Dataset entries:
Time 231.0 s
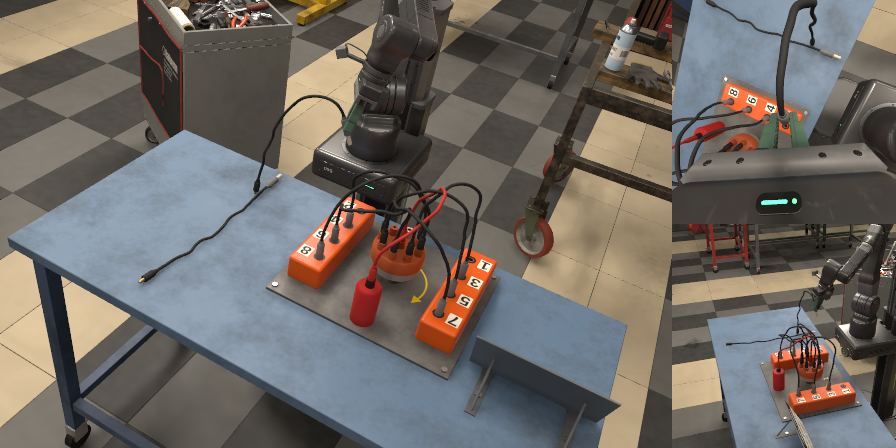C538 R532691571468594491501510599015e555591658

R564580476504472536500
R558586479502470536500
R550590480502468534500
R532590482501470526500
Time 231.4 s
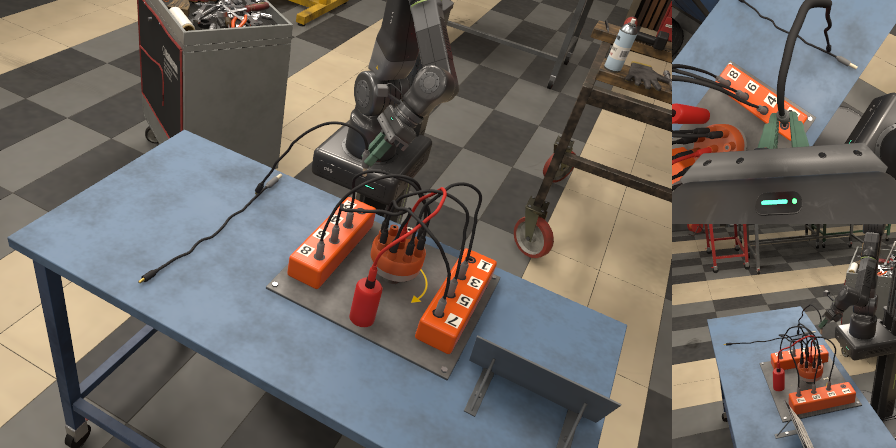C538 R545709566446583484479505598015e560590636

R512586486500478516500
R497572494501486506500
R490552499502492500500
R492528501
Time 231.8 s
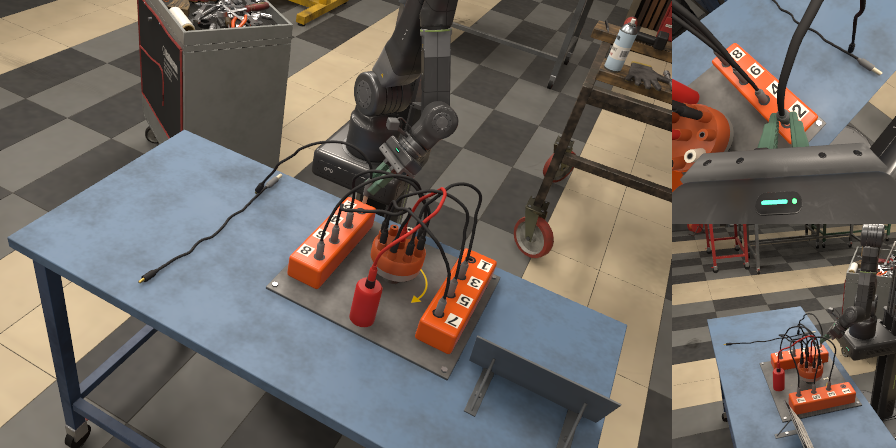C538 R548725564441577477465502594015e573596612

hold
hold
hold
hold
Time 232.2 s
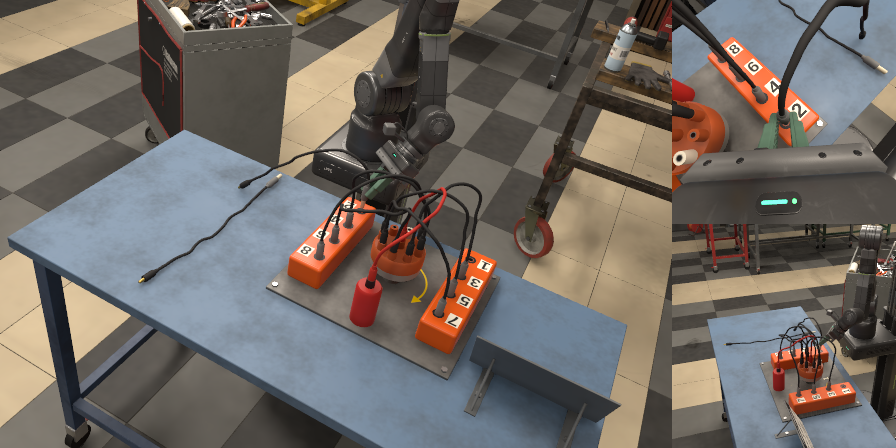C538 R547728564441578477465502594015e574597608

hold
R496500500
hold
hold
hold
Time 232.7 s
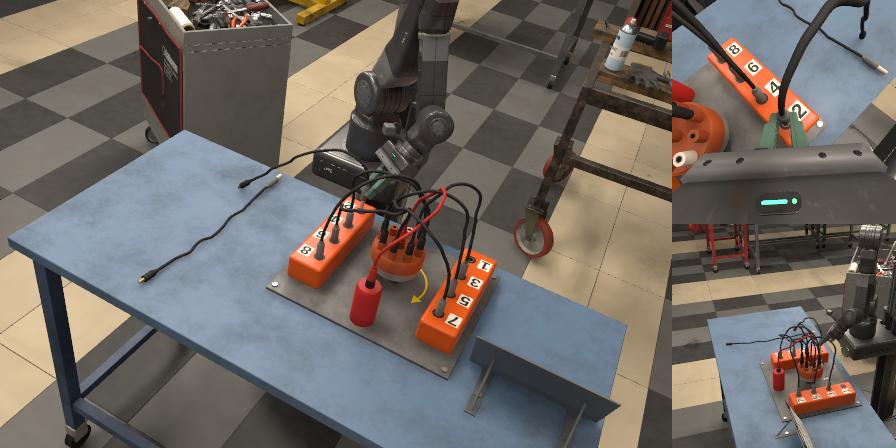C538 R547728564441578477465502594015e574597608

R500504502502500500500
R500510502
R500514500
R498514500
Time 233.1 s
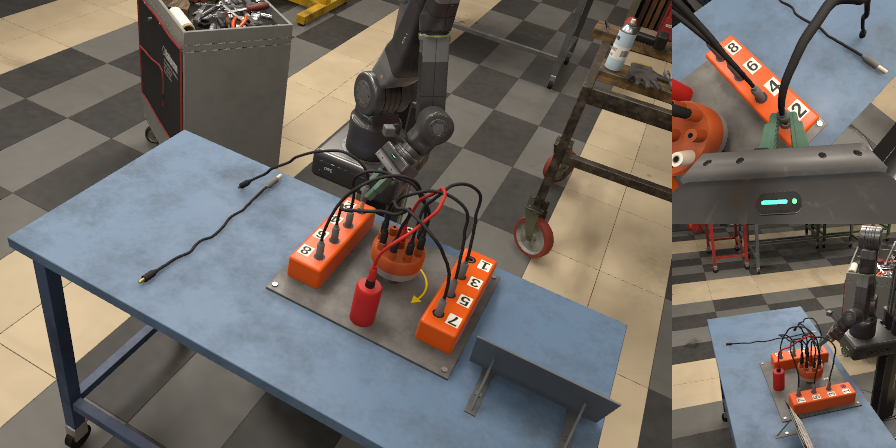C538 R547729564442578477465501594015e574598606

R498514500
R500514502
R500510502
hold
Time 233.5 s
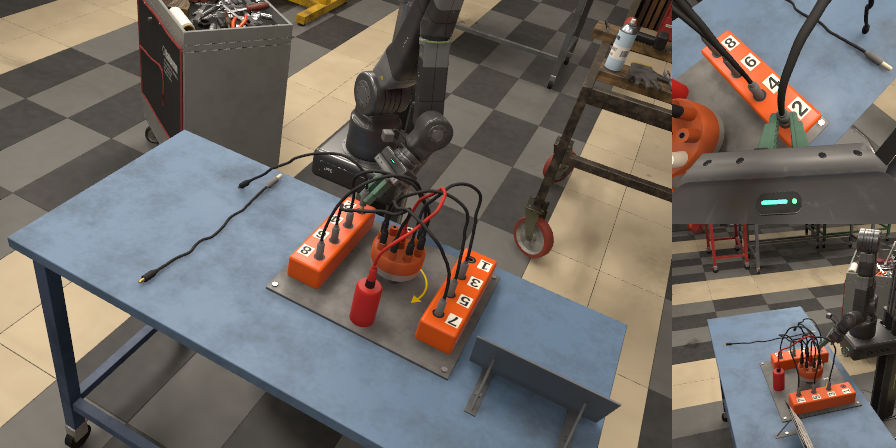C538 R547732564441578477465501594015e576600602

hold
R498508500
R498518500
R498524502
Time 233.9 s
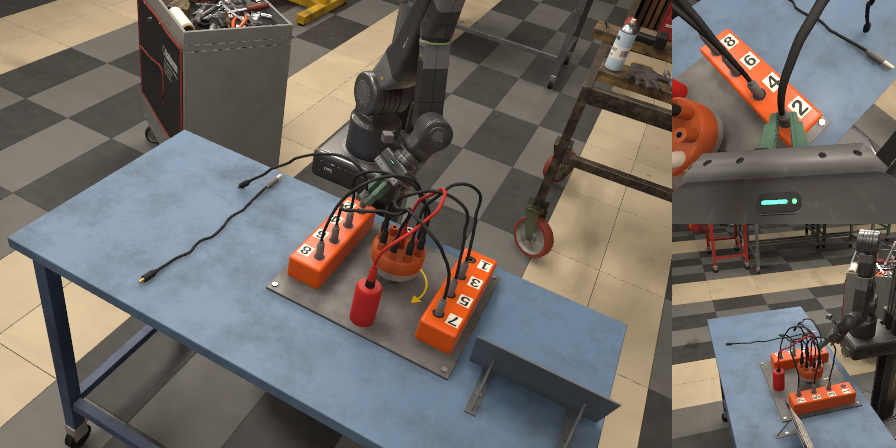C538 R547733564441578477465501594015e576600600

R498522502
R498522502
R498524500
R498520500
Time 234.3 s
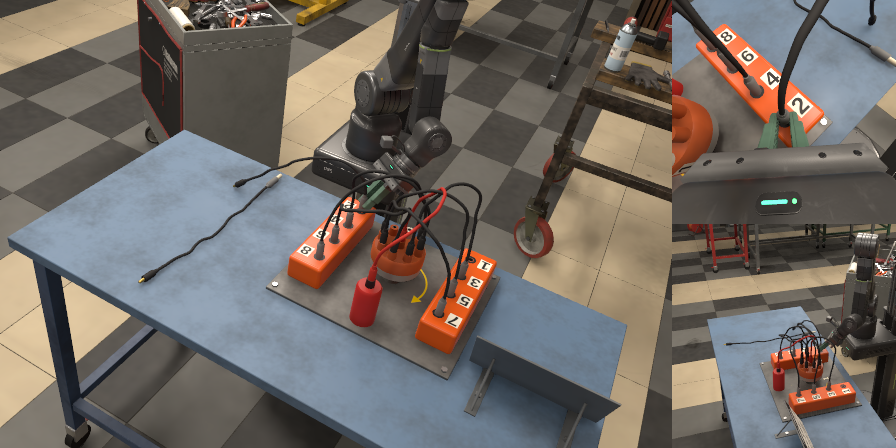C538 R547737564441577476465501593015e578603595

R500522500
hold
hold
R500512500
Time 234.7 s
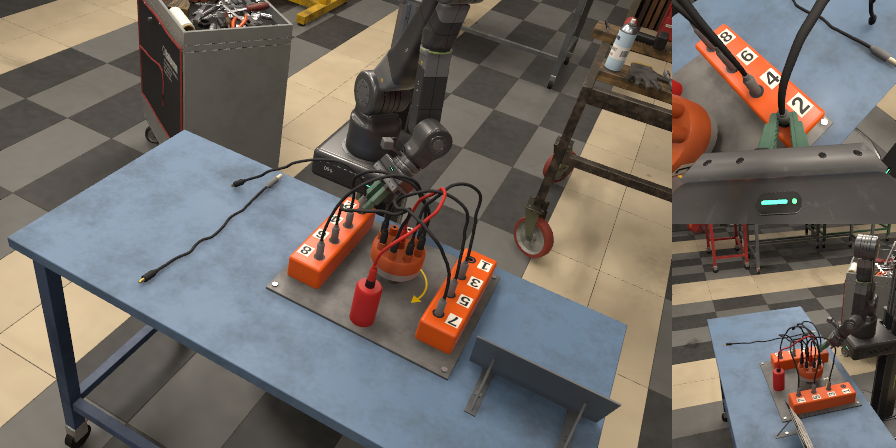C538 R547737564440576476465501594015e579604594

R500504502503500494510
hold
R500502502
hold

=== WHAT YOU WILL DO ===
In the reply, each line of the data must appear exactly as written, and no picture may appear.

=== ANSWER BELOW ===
Time 231.0 s
C538 R532691571468594491501510599015e555591658

R564580476504472536500
R558586479502470536500
R550590480502468534500
R532590482501470526500
Time 231.4 s
C538 R545709566446583484479505598015e560590636

R512586486500478516500
R497572494501486506500
R490552499502492500500
R492528501
Time 231.8 s
C538 R548725564441577477465502594015e573596612

hold
hold
hold
hold
Time 232.2 s
C538 R547728564441578477465502594015e574597608

hold
R496500500
hold
hold
hold
Time 232.7 s
C538 R547728564441578477465502594015e574597608

R500504502502500500500
R500510502
R500514500
R498514500
Time 233.1 s
C538 R547729564442578477465501594015e574598606

R498514500
R500514502
R500510502
hold
Time 233.5 s
C538 R547732564441578477465501594015e576600602

hold
R498508500
R498518500
R498524502
Time 233.9 s
C538 R547733564441578477465501594015e576600600

R498522502
R498522502
R498524500
R498520500
Time 234.3 s
C538 R547737564441577476465501593015e578603595

R500522500
hold
hold
R500512500
Time 234.7 s
C538 R547737564440576476465501594015e579604594

R500504502503500494510
hold
R500502502
hold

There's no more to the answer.